As you can see, it would be really easy for us to calculate how many disks we would need to speed up the deletes to a manageable time. I might have to go with a couple of SCSI disks in a RAID configuration and try to achieve the speeds that i want.  At the same time the database engine’s CPU consumption would also have to be separately addressed such that it does not have to do much work in finding the rows to be deleted.

Is there any way to improve this ?

  1. Use Transactions –

    SQL server engine makes transactional records only as part of a single transaction. Not sure how this works vis via Java and sybase engine using which this query was tested.
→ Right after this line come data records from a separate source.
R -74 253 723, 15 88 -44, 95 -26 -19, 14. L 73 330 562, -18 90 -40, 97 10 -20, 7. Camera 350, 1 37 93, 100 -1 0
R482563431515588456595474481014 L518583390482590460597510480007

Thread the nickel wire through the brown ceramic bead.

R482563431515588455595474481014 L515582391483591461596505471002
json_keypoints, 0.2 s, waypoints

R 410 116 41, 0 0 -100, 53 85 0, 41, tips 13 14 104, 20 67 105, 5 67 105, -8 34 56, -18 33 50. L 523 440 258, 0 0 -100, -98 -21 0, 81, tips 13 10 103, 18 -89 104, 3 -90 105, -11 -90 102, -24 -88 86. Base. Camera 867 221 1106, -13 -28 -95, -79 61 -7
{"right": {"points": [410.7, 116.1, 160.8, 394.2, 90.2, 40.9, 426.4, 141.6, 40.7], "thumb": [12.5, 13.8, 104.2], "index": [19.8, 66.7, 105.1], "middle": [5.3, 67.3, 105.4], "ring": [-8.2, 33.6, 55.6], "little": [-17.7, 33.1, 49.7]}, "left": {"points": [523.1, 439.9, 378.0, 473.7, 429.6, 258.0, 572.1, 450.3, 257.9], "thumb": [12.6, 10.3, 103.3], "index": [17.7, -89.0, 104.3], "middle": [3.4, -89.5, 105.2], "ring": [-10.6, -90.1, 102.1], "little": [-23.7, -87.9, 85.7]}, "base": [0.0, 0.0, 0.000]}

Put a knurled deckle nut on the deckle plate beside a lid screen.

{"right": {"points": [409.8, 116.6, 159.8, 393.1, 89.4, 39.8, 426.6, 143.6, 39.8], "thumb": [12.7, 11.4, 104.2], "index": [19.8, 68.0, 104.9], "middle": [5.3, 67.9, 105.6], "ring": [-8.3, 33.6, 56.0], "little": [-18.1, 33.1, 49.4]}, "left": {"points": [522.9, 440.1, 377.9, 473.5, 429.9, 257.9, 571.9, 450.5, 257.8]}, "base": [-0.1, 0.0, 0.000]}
So if you ensure all your changes are made as part of a single transaction the disks would be less affected than if it was done otherwise.

  2. Do not use a database for real time stuff
    An even more optimal solution will be to not rely on the database at all and instead do all this in a specialized in memory component in a thread safe hash or something equivalent. Use database only as a slow data backup for being used during failure recovery. This would give the incomparable throughputs compared to any RDBMS / disk based solution.

My suggestion to improve CPU (untested)

  1. Move the entire loop into a stored procedure
  2. Run a select to get the top 20 and extract the ID of the bottom one
  3. Run a delete to delete all ID > ID extracted.What are the advantages – You remove  possible query compilation for the execution of 2000 queries and at the same time, remove usage of possibly highly inefficient NOT IN operator. This needs to be verified though.
  4. Remove all foreign key references to the current table – but of-course that would be going against the grain of RDBMS concept itself. However for desperate situations, this might work ….

What was implemented in the end?

Well, the production software had this delete sequence running every 30 mins. The no of events this system claims support to is only upto 25 events per hour.  So at this rate, there would be no pile up and no big deletes happening. So we dont have a problem !!!!